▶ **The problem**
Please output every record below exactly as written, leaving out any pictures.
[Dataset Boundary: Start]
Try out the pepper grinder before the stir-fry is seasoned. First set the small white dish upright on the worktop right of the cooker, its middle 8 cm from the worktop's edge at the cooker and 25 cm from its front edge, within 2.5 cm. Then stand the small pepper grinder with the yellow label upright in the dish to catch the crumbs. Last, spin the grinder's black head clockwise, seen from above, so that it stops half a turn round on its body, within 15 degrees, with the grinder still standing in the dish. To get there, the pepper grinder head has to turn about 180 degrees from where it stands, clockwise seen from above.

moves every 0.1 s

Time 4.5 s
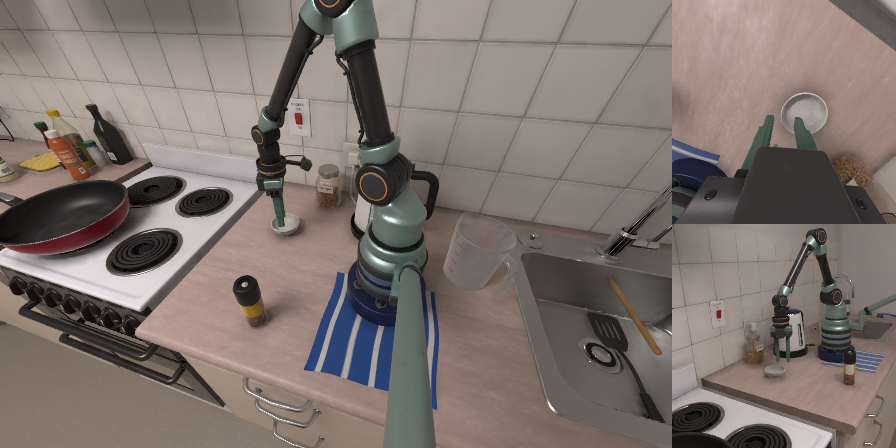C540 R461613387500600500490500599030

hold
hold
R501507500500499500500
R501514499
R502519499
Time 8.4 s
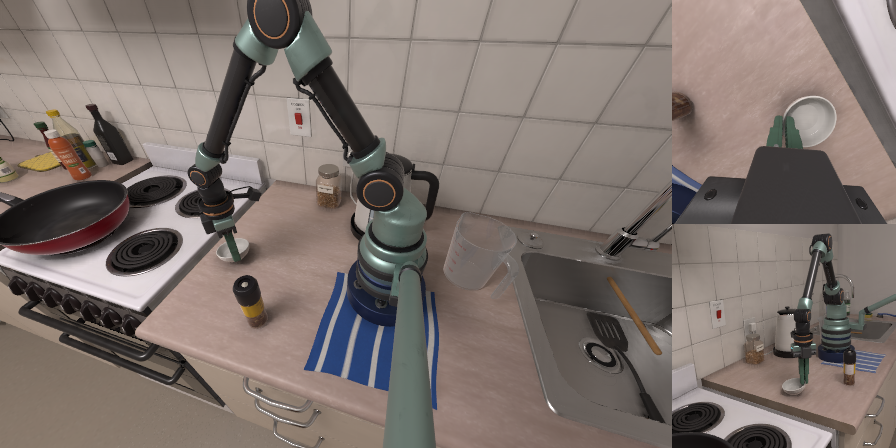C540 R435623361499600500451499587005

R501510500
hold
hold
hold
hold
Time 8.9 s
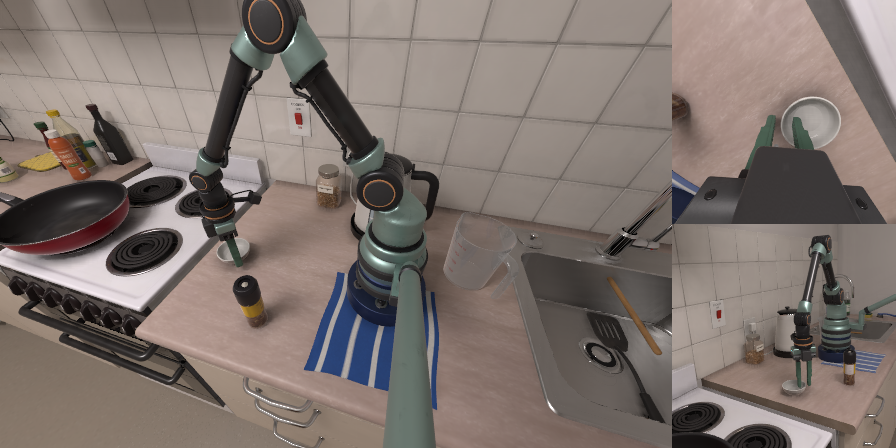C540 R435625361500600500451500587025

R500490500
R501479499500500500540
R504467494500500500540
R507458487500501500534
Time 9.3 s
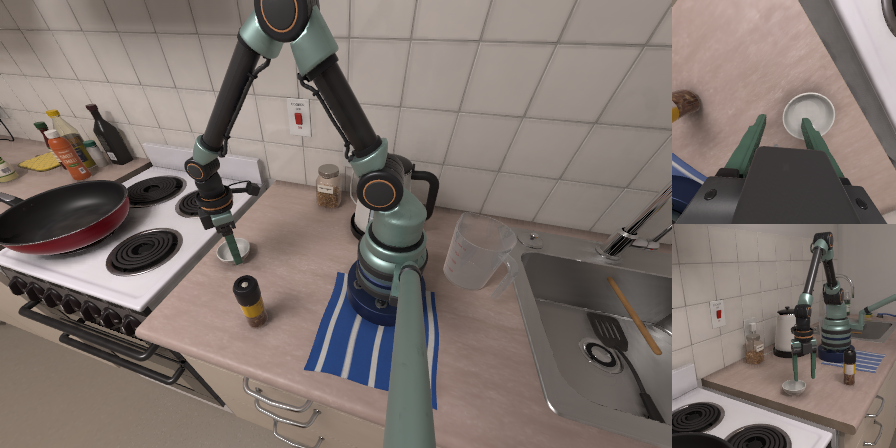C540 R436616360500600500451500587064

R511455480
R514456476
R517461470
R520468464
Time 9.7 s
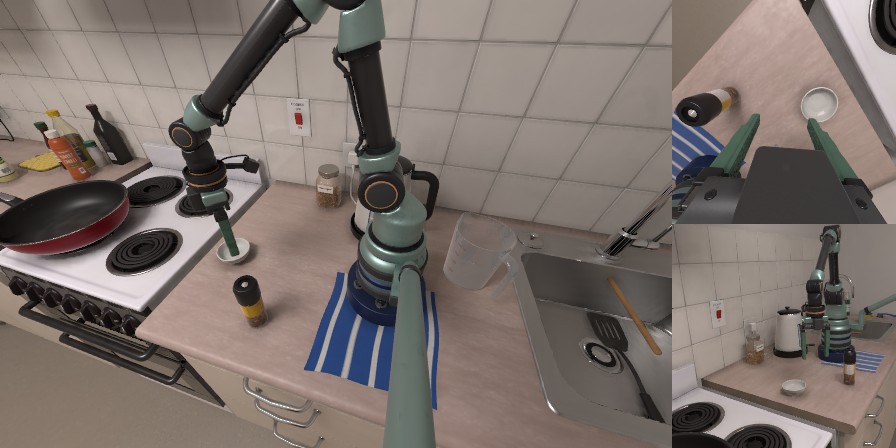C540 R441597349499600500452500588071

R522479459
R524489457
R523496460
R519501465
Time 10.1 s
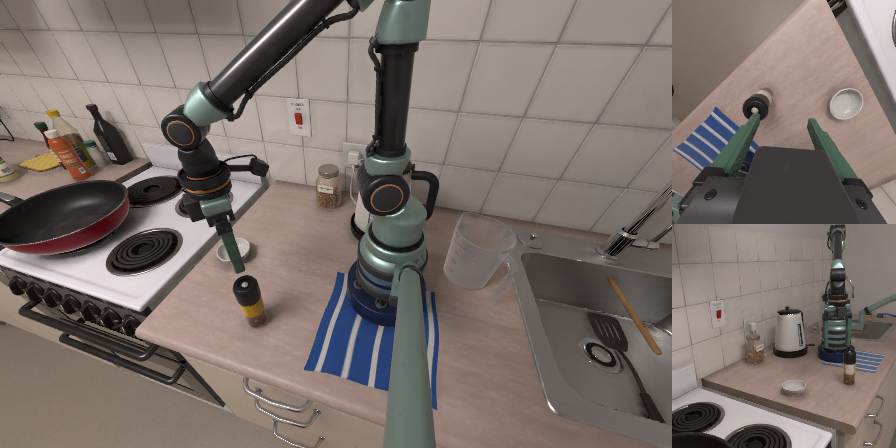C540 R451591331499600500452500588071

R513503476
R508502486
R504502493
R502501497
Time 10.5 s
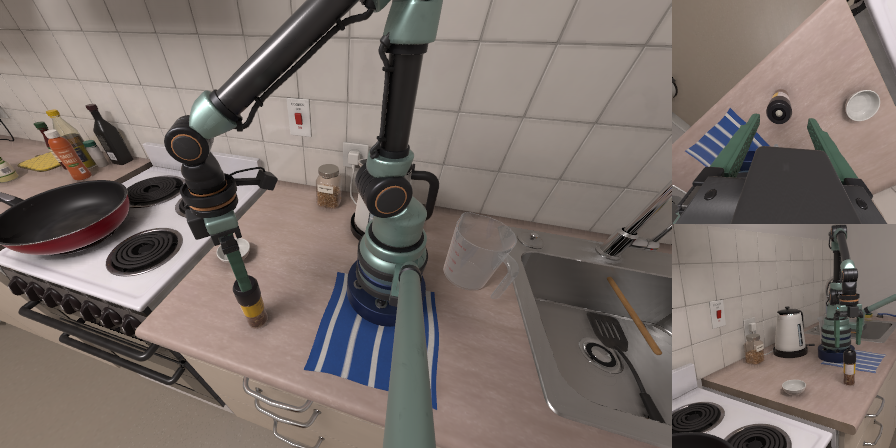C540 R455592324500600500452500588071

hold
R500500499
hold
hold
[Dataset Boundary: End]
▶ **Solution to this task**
Try out the pepper grinder before the stir-fry is seasoned. First set the small white dish upright on the worktop right of the cooker, its middle 8 cm from the worktop's edge at the cooker and 25 cm from its front edge, within 2.5 cm. Then stand the small pepper grinder with the yellow label upright in the dish to catch the crumbs. Last, spin the grinder's black head clockwise, seen from above, so that it stops half a turn round on its body, within 15 degrees, with the grinder still standing in the dish. To get there, the pepper grinder head has to turn about 180 degrees from where it stands, clockwise seen from above.

moves every 0.1 s

Time 4.5 s
C540 R461613387500600500490500599030

hold
hold
R501507500500499500500
R501514499
R502519499
Time 8.4 s
C540 R435623361499600500451499587005

R501510500
hold
hold
hold
hold
Time 8.9 s
C540 R435625361500600500451500587025

R500490500
R501479499500500500540
R504467494500500500540
R507458487500501500534
Time 9.3 s
C540 R436616360500600500451500587064

R511455480
R514456476
R517461470
R520468464
Time 9.7 s
C540 R441597349499600500452500588071

R522479459
R524489457
R523496460
R519501465
Time 10.1 s
C540 R451591331499600500452500588071

R513503476
R508502486
R504502493
R502501497
Time 10.5 s
C540 R455592324500600500452500588071

hold
R500500499
hold
hold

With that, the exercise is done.